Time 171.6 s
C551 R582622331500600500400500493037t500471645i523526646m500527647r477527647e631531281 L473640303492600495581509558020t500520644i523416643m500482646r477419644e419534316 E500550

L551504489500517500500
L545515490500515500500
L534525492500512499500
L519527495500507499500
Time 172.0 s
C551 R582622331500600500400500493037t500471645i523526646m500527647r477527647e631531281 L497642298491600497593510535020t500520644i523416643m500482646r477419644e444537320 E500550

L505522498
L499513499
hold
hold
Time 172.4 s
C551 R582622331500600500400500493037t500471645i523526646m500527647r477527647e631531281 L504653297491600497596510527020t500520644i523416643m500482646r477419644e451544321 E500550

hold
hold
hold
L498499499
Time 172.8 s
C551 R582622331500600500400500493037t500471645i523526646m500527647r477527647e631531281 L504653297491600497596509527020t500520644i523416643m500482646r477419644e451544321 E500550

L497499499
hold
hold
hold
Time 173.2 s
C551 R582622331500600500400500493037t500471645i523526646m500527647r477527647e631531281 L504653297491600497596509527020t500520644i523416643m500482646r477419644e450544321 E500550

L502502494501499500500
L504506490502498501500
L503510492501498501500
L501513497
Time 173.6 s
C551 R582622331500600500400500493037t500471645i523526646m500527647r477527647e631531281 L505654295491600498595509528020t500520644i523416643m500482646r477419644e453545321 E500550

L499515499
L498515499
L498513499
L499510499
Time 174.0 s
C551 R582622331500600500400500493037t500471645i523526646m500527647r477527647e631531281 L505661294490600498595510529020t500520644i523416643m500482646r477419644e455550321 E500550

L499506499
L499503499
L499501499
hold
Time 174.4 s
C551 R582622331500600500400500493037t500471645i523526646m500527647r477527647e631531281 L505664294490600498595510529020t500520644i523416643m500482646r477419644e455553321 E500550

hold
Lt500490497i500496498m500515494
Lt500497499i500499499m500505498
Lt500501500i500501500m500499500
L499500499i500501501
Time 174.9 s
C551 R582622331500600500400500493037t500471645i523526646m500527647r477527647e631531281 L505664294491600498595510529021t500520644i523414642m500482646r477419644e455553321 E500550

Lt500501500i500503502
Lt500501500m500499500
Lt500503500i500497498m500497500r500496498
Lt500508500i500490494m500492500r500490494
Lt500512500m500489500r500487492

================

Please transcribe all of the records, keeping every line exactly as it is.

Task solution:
Time 171.6 s
C551 R582622331500600500400500493037t500471645i523526646m500527647r477527647e631531281 L473640303492600495581509558020t500520644i523416643m500482646r477419644e419534316 E500550

L551504489500517500500
L545515490500515500500
L534525492500512499500
L519527495500507499500
Time 172.0 s
C551 R582622331500600500400500493037t500471645i523526646m500527647r477527647e631531281 L497642298491600497593510535020t500520644i523416643m500482646r477419644e444537320 E500550

L505522498
L499513499
hold
hold
Time 172.4 s
C551 R582622331500600500400500493037t500471645i523526646m500527647r477527647e631531281 L504653297491600497596510527020t500520644i523416643m500482646r477419644e451544321 E500550

hold
hold
hold
L498499499
Time 172.8 s
C551 R582622331500600500400500493037t500471645i523526646m500527647r477527647e631531281 L504653297491600497596509527020t500520644i523416643m500482646r477419644e451544321 E500550

L497499499
hold
hold
hold
Time 173.2 s
C551 R582622331500600500400500493037t500471645i523526646m500527647r477527647e631531281 L504653297491600497596509527020t500520644i523416643m500482646r477419644e450544321 E500550

L502502494501499500500
L504506490502498501500
L503510492501498501500
L501513497
Time 173.6 s
C551 R582622331500600500400500493037t500471645i523526646m500527647r477527647e631531281 L505654295491600498595509528020t500520644i523416643m500482646r477419644e453545321 E500550

L499515499
L498515499
L498513499
L499510499
Time 174.0 s
C551 R582622331500600500400500493037t500471645i523526646m500527647r477527647e631531281 L505661294490600498595510529020t500520644i523416643m500482646r477419644e455550321 E500550

L499506499
L499503499
L499501499
hold
Time 174.4 s
C551 R582622331500600500400500493037t500471645i523526646m500527647r477527647e631531281 L505664294490600498595510529020t500520644i523416643m500482646r477419644e455553321 E500550

hold
Lt500490497i500496498m500515494
Lt500497499i500499499m500505498
Lt500501500i500501500m500499500
L499500499i500501501
Time 174.9 s
C551 R582622331500600500400500493037t500471645i523526646m500527647r477527647e631531281 L505664294491600498595510529021t500520644i523414642m500482646r477419644e455553321 E500550

Lt500501500i500503502
Lt500501500m500499500
Lt500503500i500497498m500497500r500496498
Lt500508500i500490494m500492500r500490494
Lt500512500m500489500r500487492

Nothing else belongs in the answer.